Income & Fixed Interest Commentary - more QE to come?
“This is the start of a significant deterioration in risk assets, and while we may hit a new high in the S&P in the next few weeks it will be materially lower in the coming months.” - By Vimal Gor, Head of Income & Fixed Interest, BT Investment Management
Summary below by Anthony O'Brien
The dominant feeling among investors, according to BT’s Vimal Gore, is that the recent market downturn was an opportunity lost to get long(er).
Gore argues a significant deterioration in risk assets is imminent and that the market has clearly exited the artificially low volatility period which characterised the mid-2000s – and the last few years. He contends, therefore, that it is crucial to employ managers who can make money in this environment. “Our mantra has always been that ‘fixed income portfolios should be negatively correlated to equities in times of stress’, hopefully the last couple of months (and four years) performance highlight that this is a sensible goal to strive to”.
The recent pickup in volatility can be attributed to a number of factors including the Ebola scare, changing US monetary policy and worries about Europe and Japan. Even the Swedish Riksbank chipped in with surprise rate cut to literally zero.
To read the full article click hereFrequently Asked Questions about this Article…
According to Vimal Gor from BT Investment Management, there is an expectation of significant deterioration in risk assets. While there might be short-term highs, the overall trend is expected to be lower in the coming months.
Having fixed income portfolios negatively correlated to equities is crucial because it helps protect investments during times of market stress. This strategy aims to provide stability and reduce risk when equity markets are volatile.
The recent increase in market volatility can be attributed to several factors, including the Ebola scare, changes in US monetary policy, and economic concerns in Europe and Japan. Additionally, unexpected moves like the Swedish Riksbank's rate cut to zero have also played a role.

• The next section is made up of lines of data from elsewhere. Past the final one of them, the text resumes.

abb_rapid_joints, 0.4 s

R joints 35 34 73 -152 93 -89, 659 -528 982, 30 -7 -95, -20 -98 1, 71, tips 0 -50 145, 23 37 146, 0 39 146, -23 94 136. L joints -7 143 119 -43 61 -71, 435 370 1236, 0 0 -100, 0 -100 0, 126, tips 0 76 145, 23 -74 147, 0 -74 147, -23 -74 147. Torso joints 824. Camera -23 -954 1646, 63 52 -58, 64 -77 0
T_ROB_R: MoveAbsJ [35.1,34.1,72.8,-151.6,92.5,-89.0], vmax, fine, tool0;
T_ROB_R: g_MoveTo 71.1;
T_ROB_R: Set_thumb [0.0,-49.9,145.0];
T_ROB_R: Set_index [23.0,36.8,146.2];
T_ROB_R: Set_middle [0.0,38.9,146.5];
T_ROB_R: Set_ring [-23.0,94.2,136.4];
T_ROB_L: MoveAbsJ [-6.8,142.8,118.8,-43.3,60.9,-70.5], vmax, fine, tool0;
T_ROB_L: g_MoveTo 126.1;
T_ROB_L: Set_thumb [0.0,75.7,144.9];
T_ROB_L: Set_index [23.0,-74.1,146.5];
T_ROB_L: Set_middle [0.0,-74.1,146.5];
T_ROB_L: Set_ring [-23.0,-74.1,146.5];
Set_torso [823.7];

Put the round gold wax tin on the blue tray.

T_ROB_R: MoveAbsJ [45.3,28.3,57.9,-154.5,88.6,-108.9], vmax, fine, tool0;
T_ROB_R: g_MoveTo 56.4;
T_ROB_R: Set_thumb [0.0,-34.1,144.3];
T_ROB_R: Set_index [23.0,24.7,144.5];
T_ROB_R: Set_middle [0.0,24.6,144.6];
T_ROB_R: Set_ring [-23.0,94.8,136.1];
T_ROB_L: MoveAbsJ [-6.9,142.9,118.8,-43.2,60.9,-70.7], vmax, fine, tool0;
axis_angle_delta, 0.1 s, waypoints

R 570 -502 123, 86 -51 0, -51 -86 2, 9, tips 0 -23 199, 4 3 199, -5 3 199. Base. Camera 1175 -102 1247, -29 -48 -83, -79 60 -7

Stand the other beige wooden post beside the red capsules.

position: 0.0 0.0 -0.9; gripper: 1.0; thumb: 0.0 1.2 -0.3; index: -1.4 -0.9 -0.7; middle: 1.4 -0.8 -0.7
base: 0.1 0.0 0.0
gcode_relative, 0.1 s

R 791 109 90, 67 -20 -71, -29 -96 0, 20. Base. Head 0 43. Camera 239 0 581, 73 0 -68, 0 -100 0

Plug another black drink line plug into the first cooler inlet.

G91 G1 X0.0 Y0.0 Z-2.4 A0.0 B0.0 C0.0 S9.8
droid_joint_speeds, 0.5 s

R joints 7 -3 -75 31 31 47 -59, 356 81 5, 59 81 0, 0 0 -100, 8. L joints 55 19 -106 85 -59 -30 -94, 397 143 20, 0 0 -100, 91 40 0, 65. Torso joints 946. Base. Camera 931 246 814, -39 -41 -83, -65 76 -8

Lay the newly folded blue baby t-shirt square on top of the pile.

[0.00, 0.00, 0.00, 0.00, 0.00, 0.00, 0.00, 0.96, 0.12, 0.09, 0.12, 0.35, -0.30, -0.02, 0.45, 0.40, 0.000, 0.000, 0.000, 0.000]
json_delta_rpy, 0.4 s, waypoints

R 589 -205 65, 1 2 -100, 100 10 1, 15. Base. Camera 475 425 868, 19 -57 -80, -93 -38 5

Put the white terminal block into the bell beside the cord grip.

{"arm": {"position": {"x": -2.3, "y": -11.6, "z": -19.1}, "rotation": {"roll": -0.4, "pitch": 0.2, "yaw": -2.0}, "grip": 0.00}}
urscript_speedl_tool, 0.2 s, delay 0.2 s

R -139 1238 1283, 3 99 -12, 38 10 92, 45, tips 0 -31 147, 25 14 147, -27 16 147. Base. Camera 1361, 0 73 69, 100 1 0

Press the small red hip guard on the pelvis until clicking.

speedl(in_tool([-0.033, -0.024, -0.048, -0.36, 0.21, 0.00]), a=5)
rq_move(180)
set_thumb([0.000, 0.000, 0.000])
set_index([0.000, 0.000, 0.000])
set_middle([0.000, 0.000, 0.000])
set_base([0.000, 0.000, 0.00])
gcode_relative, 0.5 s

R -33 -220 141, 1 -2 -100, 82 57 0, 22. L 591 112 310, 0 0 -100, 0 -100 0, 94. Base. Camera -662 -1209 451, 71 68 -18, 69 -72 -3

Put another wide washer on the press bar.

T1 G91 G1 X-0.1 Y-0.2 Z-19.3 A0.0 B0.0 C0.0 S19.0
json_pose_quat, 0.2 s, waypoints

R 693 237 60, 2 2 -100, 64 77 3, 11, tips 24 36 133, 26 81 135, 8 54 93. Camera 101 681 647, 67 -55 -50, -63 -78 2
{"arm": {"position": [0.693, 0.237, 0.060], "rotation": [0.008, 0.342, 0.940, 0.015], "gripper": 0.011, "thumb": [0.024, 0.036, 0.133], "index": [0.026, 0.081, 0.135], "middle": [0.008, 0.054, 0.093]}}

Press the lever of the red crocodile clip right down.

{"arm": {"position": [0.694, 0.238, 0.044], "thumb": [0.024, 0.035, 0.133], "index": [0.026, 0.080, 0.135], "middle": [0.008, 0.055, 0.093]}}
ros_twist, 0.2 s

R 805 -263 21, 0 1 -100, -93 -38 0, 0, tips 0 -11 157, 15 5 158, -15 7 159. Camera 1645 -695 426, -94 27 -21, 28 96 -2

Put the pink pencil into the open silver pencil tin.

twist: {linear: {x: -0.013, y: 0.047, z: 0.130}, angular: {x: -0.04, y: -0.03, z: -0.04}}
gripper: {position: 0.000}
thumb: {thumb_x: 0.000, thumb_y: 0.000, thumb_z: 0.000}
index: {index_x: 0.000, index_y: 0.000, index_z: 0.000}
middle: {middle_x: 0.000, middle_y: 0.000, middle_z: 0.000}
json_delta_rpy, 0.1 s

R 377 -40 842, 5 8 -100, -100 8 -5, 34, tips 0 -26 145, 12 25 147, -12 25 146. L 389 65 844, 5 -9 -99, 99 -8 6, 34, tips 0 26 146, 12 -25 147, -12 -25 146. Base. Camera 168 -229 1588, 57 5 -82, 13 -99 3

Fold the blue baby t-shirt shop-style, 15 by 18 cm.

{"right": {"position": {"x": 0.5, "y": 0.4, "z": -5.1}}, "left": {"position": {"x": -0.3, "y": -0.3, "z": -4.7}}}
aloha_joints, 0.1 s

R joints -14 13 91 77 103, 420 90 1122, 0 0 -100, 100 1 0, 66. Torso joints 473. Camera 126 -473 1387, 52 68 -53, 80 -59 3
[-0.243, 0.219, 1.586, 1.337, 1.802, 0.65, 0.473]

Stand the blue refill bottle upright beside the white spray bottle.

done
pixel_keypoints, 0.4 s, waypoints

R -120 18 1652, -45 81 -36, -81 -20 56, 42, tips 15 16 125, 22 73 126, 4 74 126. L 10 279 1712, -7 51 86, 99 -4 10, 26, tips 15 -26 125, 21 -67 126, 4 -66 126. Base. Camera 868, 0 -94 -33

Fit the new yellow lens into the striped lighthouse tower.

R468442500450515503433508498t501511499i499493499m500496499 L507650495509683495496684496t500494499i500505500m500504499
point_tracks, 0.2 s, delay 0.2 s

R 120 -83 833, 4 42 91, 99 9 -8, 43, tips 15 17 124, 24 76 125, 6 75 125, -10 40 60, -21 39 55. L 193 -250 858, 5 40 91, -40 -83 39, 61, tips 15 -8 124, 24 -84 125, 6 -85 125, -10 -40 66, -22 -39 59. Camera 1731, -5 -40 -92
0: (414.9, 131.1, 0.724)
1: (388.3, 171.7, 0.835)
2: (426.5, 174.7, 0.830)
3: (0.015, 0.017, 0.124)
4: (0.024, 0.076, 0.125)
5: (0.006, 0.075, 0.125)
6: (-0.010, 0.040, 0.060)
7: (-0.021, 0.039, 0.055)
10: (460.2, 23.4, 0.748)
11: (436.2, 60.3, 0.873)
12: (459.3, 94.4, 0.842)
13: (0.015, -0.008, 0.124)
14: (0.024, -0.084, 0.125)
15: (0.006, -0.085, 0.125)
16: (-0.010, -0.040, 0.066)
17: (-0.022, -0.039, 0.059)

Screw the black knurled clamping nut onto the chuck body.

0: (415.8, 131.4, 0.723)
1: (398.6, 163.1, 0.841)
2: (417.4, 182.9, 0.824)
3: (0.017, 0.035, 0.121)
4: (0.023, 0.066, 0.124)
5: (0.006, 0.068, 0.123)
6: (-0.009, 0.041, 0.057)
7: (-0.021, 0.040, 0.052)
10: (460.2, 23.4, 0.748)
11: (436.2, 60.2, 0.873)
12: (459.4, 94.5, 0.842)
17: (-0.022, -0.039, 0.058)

Investors should consider employing managers who can navigate the current market environment effectively. It's important to focus on strategies that can generate returns even when market conditions are challenging.
The Swedish Riksbank's surprise rate cut to zero contributed to the overall market volatility, as it was an unexpected move that added to the uncertainty in the global economic landscape.
The market environment has shifted from a period of artificially low volatility, which characterized the mid-2000s and recent years, to a more volatile and uncertain landscape. This change requires a different investment approach.
Vimal Gor views the recent market downturn as an opportunity that was missed to increase long positions. He believes it signals an impending significant deterioration in risk assets, highlighting the need for strategic investment management.
In the current volatile market, employing skilled managers is crucial because they can identify opportunities and manage risks effectively, ensuring that portfolios are well-positioned to withstand market fluctuations.